THE COUNTRY’S opposition now has to its credit another toothless attempt to sack a minister for what it called a complete failure to observe political ethics.
Parliamentary no-confidence motions have now degenerated into a theatre of the absurd which offers a stage for politicians to air their colourful tapestry of frustrations, conspiracy theories, blame games and in some cases pure narcissism.
While the no-confidence tool, allowing for the possibility of having a minister sacked by the will of parliament, is a crucial one, the current distribution of power in the Slovak parliament and the poisonous relations between the ruling coalition and the opposition mean it has become merely a stage for rhetoric, albeit colourful.
But these no-confidence debates often reveal the misery of the political stage in its full depth and breadth.
In a normally-functioning polity all the parliamentary melodrama could have been avoided, since Prime Minister Robert Fico would have accepted the resignation of Finance Minister Ján Počiatek, finally and half-heartedly offered after much prodding.
Počiatek, an unconventional minister who has appeared in a Slovak TV soap opera to popularise the euro, has been roasted by the media for meeting the boss of financial group J&T under unconventional conditions in a rather unconventional place: aboard the group’s private yacht, in Monaco.
The minister’s first defence - that he is just a political greenhorn and had not realised that the meeting might present a problem - made his boss Fico angry. But for the wrong reasons.
“Why should someone ostentatiously show up at a yacht in Monaco,” Fico said on June 23, as quoted by the Sme daily. “I mind this ostentatious conduct. This is the whole problem.”
In fact, the problem far exceeds Počiatek’s “ostentatious showing up.” The problem is that Počiatek’s behaviour lacked transparency and that transparent conduct between businesses and politicians in Slovakia has still not become the norm; instead, opacity is still viewed as a means of survival.
During the parliamentary debate the interior minister accused the former finance minister Ivan Mikloš, who is an MP for the Slovak Democratic and Christian Union (SDKÚ), of displaying private firms’ logos on his cycling shirt.
The interior minister noted that one firm, CSC, had received a public order worth Sk1.2 billion.
Mikloš has been among the strongest critics of Počiatek’s Monégasque yachting adventures. He also has suggested that a leak of information during the re-setting of the Slovak crown's central parity against the euro in late May could have allowed some financial groups such as J&T to reap significant profits.

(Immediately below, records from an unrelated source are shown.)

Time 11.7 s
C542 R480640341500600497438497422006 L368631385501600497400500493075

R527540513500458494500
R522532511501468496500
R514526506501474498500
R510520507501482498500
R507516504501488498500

SDKÚ’s Ivan Štefanec then drew links between the financial group and the Interior Ministry and some regional Smer leaders, Sme reported.
None of these points made for a more transparent political environment or for healthier business (aside from nutritious tit-bits for the chosen few.)
Of course, the political ethics watchdogs will continue issuing their warnings and calls for clearer rules to govern contacts between politicians and lobbying and financial groups.
But Počiatek’s case and the reactions of top state officials, just like those of J&T itself, show that the time for such house-cleaning has not yet arrived.
There is no innocent partying on the yacht of a financial group for a minister, especially not if the group afterwards calls a special press conference, declares its patriotism, defends the minister and claims that it does not want to be disadvantaged when it comes to taking part in public projects.
The government has had a rather schizophrenic relationship with the business community.
“This government is not a government for businesses, we are a government for people,” Fico told a journalist who asked him on June 24 about businesses complaints about the deteriorating business environment.
The Business Alliance of Slovakia on June 26 published its regular assessment of the business environment in Slovakia, suggesting that things have declined over the past two years.
This corresponds exactly with the period since Fico and his team took over the country. The alliance warned that if the trend continues, the potential for economic growth would decline, according to the ČTK newswire.
It was businesses who showered the Fico team with the most criticism for changes it made to the pension system, to tax rules and to the Labour Code.
They also object to the operation of the courts and corruption in state administration offices.
Fico uses a general formula for brushing aside such concerns: doesn’t Slovakia have one of the fastest-growing economies in the EU? Hasn’t unemployment declined? Hasn’t the Slovak crown continuously strengthened?
Of course the answer to all three questions is “yes”, with the caveat that these achievements are largely due to economic reforms enacted much earlier.
But to the question “has the transparency of politicians’ relationships with businesses improved in Slovakia?” the answer is a resounding "no."